His Place in Literature
Some critics say that Maugham's standing in literature has remained low, even though he influenced many well-known writers. He sold more books and lived longer than writers like James Joyce and Virginia Woolf. However, he wasn't known for new writing styles or complex themes like they were. Still, Maugham is recognized as an influence on writers such as Noël Coward, Graham Greene, and George Orwell. His spy character, Ashenden, influenced later spy fiction writers like Ian Fleming (who created James Bond) and John le Carré.
Maugham himself was modest about his writing. He said he had "no illusions about my literary position." He felt that critics didn't take him seriously, but he didn't resent it. Critics often said his writing lacked deep emotion.
However, some important critics did praise him, especially for his short stories. They noted his clear and precise writing style. While some felt his writing was too "polished" and lacked sudden moments of great passion, Maugham believed he wrote about what he saw. He said that while he could see more than most people, "the greatest writers can see through a brick wall – my vision is not so penetrating."

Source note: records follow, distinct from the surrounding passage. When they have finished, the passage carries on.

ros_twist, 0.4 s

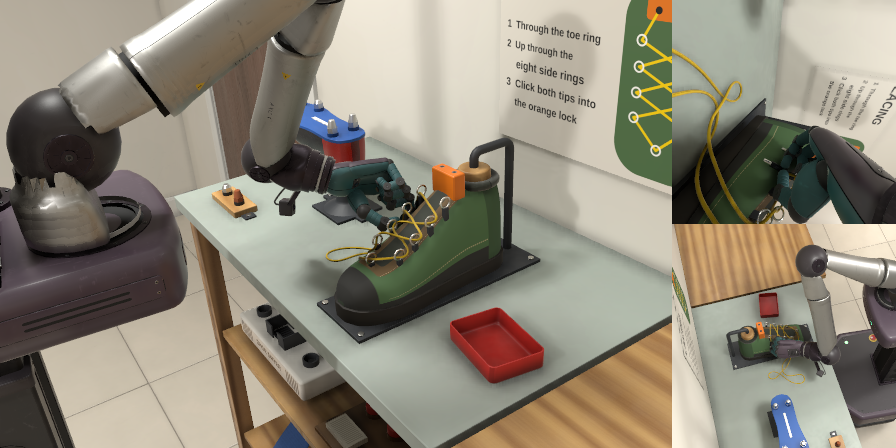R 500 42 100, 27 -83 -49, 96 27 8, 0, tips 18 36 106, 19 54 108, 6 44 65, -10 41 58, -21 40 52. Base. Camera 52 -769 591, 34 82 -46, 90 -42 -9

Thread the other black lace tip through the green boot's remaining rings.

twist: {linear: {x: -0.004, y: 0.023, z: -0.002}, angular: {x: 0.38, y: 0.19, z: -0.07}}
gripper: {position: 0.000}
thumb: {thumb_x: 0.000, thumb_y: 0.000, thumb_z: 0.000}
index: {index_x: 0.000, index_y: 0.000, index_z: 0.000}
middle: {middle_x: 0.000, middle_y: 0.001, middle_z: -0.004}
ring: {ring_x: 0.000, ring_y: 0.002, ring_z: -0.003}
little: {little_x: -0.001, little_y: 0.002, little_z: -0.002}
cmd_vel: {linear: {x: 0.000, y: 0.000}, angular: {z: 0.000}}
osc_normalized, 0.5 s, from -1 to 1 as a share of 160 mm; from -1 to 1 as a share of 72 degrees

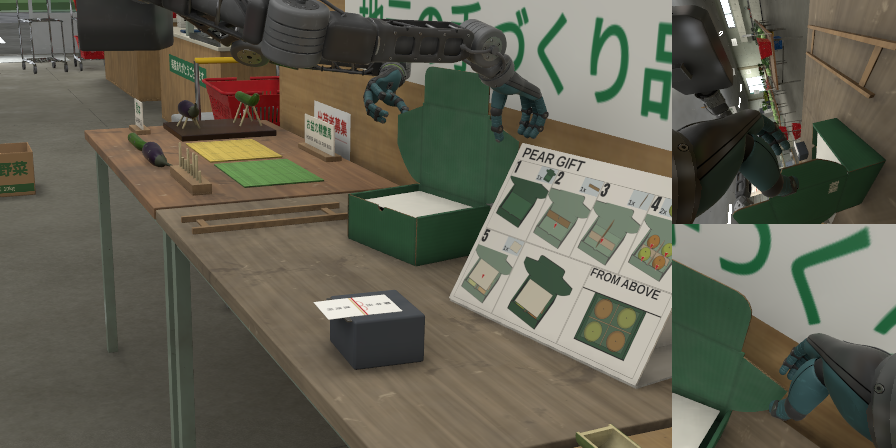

On his eightieth birthday, The New York Times commented that Maugham had outlived many of his famous contemporaries. They said he was now seen as being as excellent as them, even though his popularity had caused critics to underestimate his work. They called Of Human Bondage a masterpiece and believed some of his short stories would "prove immortal." Many people today still consider Of Human Bondage to be his best work and a classic English novel.